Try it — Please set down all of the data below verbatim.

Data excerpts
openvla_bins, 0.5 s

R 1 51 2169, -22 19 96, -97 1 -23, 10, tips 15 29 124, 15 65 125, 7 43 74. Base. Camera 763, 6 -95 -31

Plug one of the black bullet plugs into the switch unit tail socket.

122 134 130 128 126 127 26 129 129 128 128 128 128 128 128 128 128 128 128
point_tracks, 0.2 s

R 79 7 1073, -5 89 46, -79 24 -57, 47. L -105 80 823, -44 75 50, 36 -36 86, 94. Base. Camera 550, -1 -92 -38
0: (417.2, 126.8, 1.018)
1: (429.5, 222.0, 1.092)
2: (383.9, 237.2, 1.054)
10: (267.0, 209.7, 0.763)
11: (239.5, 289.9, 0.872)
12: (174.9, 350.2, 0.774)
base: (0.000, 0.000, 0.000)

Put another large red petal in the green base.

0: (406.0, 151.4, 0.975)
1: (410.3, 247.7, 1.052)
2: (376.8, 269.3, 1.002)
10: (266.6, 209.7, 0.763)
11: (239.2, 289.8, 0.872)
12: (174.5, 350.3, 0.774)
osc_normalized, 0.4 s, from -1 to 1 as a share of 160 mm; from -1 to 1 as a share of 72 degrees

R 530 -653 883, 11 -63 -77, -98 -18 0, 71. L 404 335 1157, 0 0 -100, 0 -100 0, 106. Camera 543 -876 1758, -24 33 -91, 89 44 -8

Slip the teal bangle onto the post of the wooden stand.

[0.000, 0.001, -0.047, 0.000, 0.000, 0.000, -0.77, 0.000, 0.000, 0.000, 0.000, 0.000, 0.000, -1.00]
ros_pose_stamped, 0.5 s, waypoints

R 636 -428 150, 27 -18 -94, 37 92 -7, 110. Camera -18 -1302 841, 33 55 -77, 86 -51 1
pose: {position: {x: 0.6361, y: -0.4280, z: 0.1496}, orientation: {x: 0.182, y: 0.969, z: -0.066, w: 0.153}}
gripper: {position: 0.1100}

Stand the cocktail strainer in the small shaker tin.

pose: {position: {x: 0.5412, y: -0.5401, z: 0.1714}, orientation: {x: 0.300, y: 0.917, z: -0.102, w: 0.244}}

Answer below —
openvla_bins, 0.5 s

R 1 51 2169, -22 19 96, -97 1 -23, 10, tips 15 29 124, 15 65 125, 7 43 74. Base. Camera 763, 6 -95 -31

Plug one of the black bullet plugs into the switch unit tail socket.

122 134 130 128 126 127 26 129 129 128 128 128 128 128 128 128 128 128 128
point_tracks, 0.2 s

R 79 7 1073, -5 89 46, -79 24 -57, 47. L -105 80 823, -44 75 50, 36 -36 86, 94. Base. Camera 550, -1 -92 -38
0: (417.2, 126.8, 1.018)
1: (429.5, 222.0, 1.092)
2: (383.9, 237.2, 1.054)
10: (267.0, 209.7, 0.763)
11: (239.5, 289.9, 0.872)
12: (174.9, 350.2, 0.774)
base: (0.000, 0.000, 0.000)

Put another large red petal in the green base.

0: (406.0, 151.4, 0.975)
1: (410.3, 247.7, 1.052)
2: (376.8, 269.3, 1.002)
10: (266.6, 209.7, 0.763)
11: (239.2, 289.8, 0.872)
12: (174.5, 350.3, 0.774)
osc_normalized, 0.4 s, from -1 to 1 as a share of 160 mm; from -1 to 1 as a share of 72 degrees

R 530 -653 883, 11 -63 -77, -98 -18 0, 71. L 404 335 1157, 0 0 -100, 0 -100 0, 106. Camera 543 -876 1758, -24 33 -91, 89 44 -8

Slip the teal bangle onto the post of the wooden stand.

[0.000, 0.001, -0.047, 0.000, 0.000, 0.000, -0.77, 0.000, 0.000, 0.000, 0.000, 0.000, 0.000, -1.00]
ros_pose_stamped, 0.5 s, waypoints

R 636 -428 150, 27 -18 -94, 37 92 -7, 110. Camera -18 -1302 841, 33 55 -77, 86 -51 1
pose: {position: {x: 0.6361, y: -0.4280, z: 0.1496}, orientation: {x: 0.182, y: 0.969, z: -0.066, w: 0.153}}
gripper: {position: 0.1100}

Stand the cocktail strainer in the small shaker tin.

pose: {position: {x: 0.5412, y: -0.5401, z: 0.1714}, orientation: {x: 0.300, y: 0.917, z: -0.102, w: 0.244}}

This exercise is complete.